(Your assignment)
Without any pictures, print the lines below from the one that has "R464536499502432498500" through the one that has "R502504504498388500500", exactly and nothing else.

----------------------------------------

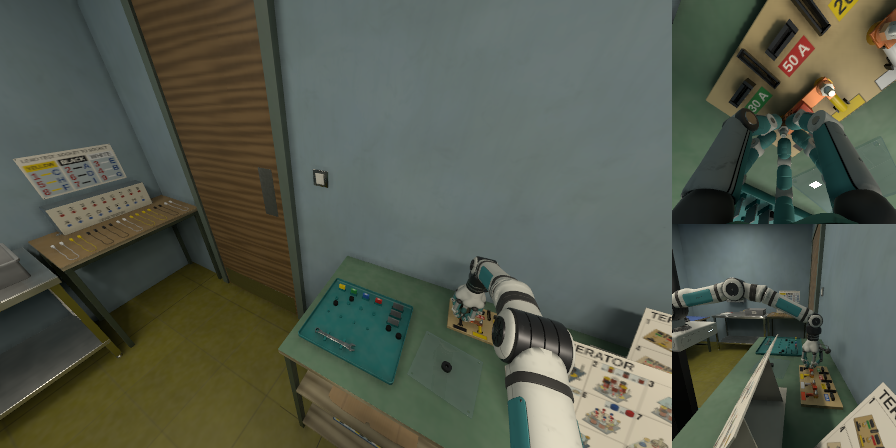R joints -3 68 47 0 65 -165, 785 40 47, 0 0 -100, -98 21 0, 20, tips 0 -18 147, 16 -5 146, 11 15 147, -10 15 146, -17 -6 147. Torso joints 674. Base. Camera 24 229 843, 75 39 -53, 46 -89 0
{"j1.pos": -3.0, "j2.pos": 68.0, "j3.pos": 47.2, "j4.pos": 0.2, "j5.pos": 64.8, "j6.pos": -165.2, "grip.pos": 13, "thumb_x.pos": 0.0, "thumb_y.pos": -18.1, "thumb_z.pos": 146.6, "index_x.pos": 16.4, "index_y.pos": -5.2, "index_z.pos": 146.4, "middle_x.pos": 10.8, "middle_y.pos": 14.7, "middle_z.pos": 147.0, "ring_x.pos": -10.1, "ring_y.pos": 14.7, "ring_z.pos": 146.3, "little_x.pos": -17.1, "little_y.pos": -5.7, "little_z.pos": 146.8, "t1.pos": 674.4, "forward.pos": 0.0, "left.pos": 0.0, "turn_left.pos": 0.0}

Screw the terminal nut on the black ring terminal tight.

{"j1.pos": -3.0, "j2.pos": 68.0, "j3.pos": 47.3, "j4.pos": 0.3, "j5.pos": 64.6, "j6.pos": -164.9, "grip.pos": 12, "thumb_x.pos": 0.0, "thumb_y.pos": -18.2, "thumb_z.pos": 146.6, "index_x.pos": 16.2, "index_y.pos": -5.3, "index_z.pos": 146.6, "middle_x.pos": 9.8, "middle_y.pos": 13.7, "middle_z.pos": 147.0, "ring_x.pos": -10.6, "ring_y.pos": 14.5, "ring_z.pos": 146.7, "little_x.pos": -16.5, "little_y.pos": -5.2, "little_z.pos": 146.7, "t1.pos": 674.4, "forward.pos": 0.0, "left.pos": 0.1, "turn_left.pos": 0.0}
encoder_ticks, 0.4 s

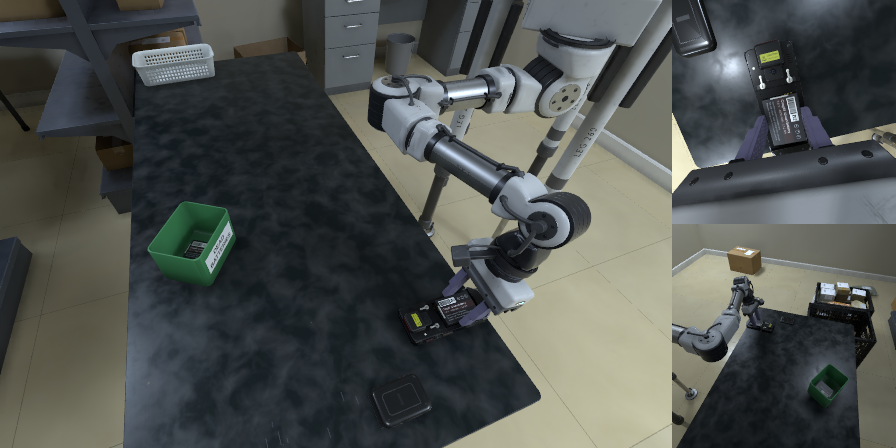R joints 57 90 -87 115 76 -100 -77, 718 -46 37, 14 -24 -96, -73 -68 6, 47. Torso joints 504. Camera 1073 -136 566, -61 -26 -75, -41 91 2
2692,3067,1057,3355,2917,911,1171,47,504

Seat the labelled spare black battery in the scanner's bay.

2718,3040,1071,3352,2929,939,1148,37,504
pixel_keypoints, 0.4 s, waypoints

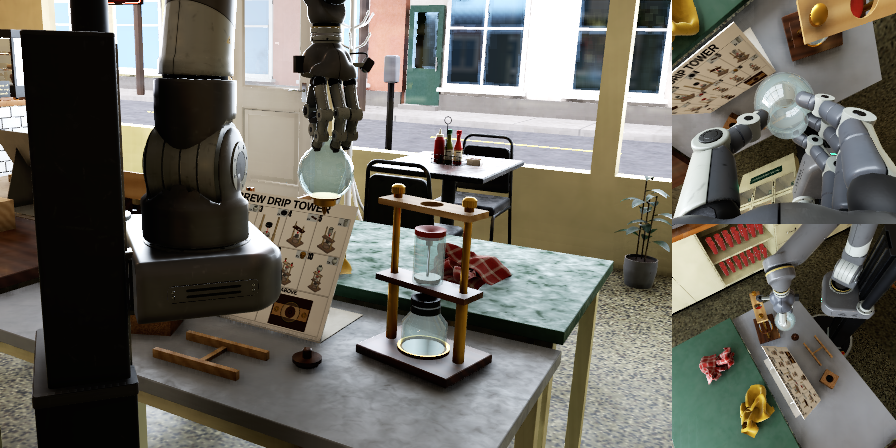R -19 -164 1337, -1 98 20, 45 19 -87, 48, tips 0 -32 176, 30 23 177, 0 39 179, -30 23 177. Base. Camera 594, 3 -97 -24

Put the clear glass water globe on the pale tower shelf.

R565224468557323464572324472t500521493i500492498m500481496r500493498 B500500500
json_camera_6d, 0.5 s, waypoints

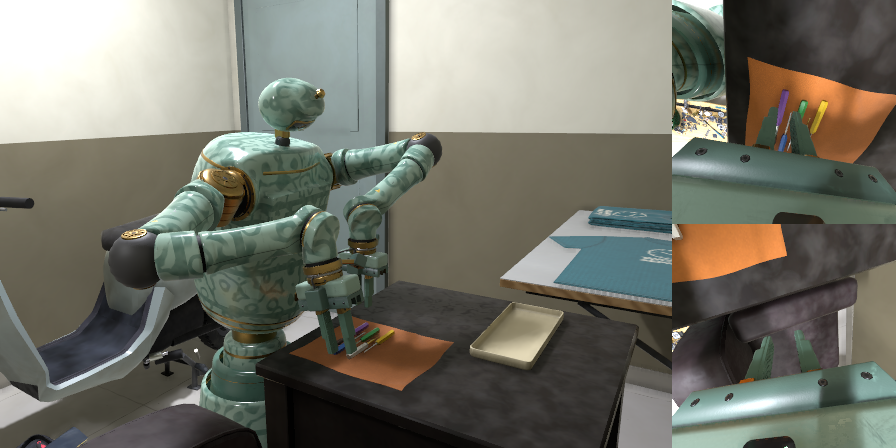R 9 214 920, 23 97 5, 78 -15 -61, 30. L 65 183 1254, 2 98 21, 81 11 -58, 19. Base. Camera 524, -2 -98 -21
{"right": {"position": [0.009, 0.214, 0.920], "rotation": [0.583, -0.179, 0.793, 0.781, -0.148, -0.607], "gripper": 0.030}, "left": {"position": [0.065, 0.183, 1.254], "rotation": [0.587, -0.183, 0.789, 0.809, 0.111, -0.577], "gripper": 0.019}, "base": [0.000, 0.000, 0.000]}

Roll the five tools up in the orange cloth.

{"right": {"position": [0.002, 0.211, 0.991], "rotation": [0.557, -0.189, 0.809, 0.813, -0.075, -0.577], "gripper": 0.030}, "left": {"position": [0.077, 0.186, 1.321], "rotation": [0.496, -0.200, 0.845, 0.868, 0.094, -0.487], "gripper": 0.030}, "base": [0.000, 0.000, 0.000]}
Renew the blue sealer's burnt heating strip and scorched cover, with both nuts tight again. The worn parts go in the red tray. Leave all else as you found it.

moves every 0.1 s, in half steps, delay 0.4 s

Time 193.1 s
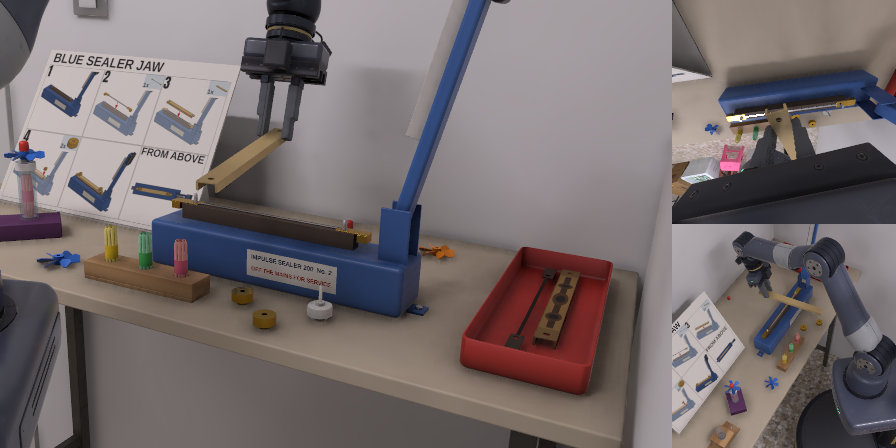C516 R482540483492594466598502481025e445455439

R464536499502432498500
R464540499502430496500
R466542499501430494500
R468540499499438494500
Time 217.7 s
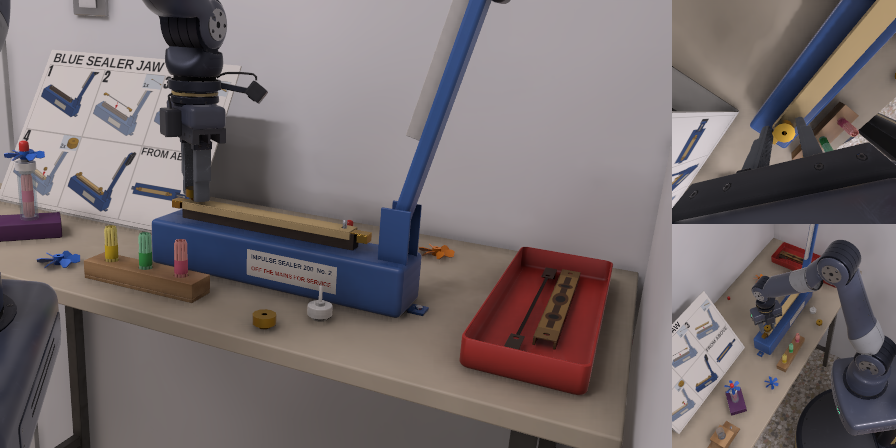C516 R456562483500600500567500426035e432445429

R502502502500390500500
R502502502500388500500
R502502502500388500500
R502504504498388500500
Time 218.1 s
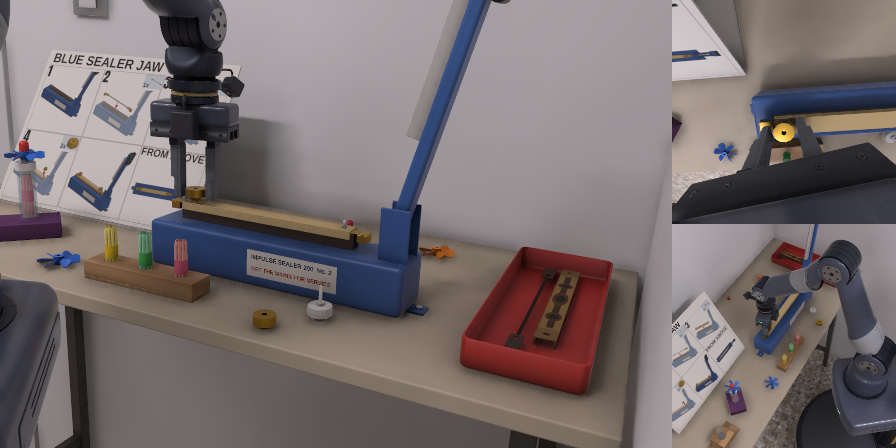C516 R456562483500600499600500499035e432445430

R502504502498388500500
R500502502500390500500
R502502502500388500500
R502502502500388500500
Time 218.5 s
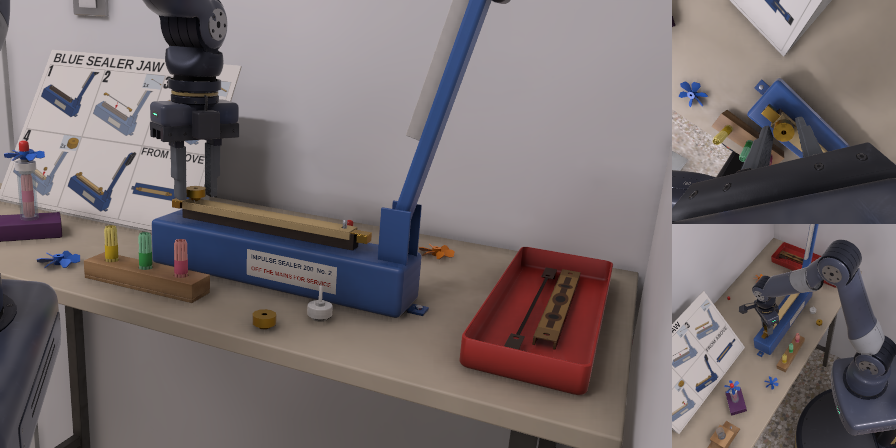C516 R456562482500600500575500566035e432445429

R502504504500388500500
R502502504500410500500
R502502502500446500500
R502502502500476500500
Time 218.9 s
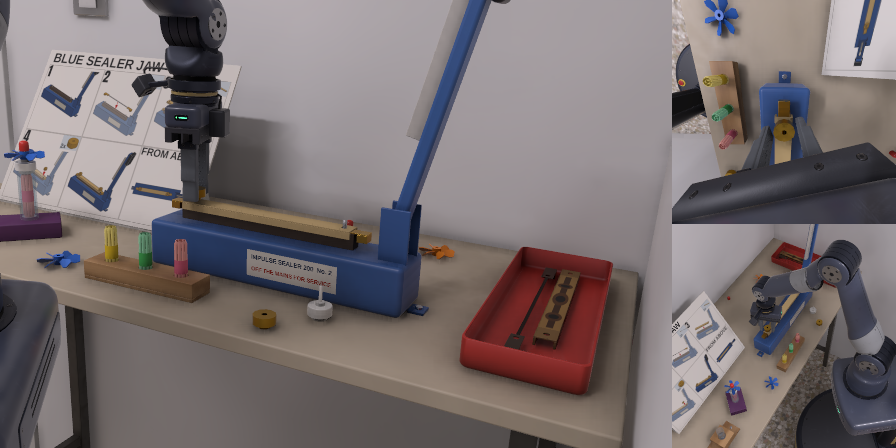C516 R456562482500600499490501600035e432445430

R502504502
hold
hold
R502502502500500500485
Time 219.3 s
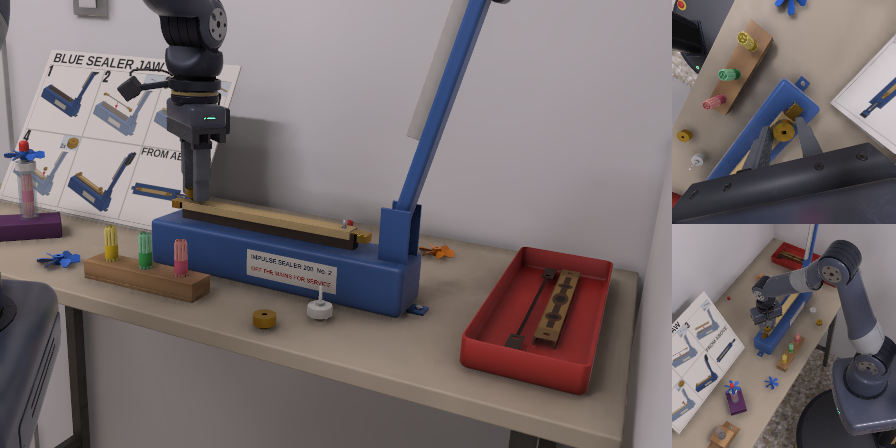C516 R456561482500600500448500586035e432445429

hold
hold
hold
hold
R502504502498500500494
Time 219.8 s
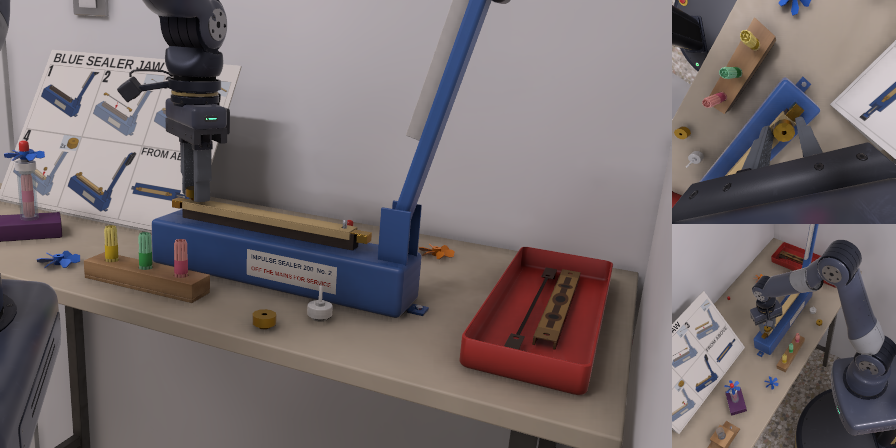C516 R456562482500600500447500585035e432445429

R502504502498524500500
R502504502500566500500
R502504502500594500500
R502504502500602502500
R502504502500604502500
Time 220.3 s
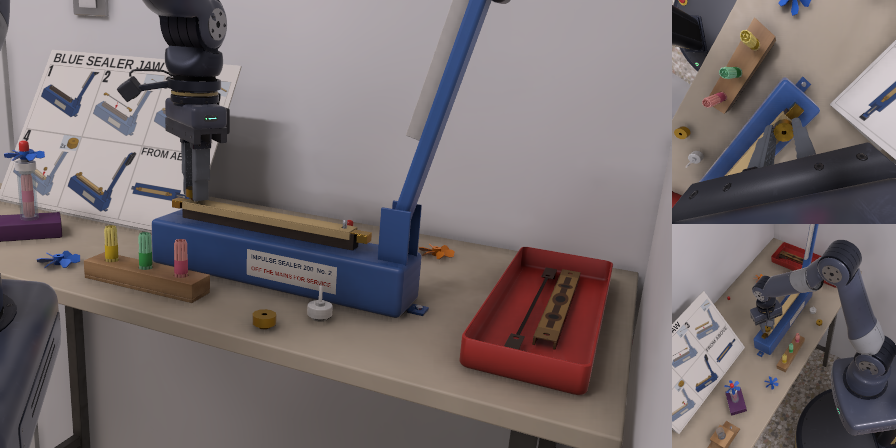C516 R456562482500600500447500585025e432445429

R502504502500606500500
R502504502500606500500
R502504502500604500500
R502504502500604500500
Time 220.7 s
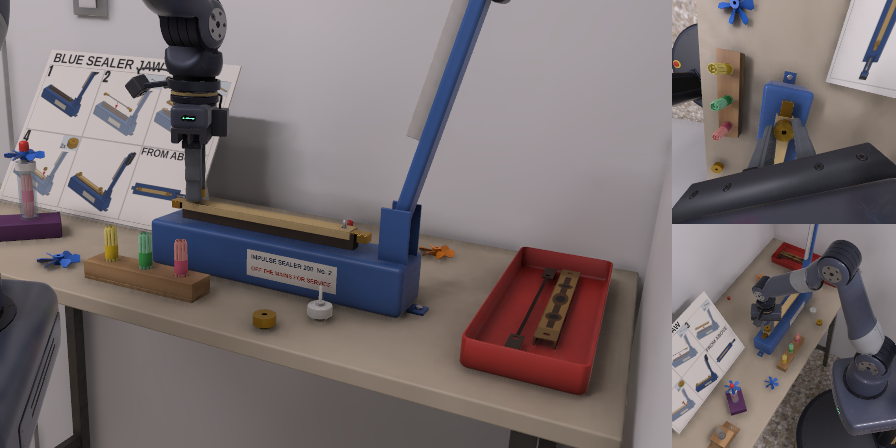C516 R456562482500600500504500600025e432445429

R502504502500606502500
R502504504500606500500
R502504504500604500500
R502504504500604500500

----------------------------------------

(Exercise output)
R464536499502432498500
R464540499502430496500
R466542499501430494500
R468540499499438494500
Time 217.7 s
C516 R456562483500600500567500426035e432445429

R502502502500390500500
R502502502500388500500
R502502502500388500500
R502504504498388500500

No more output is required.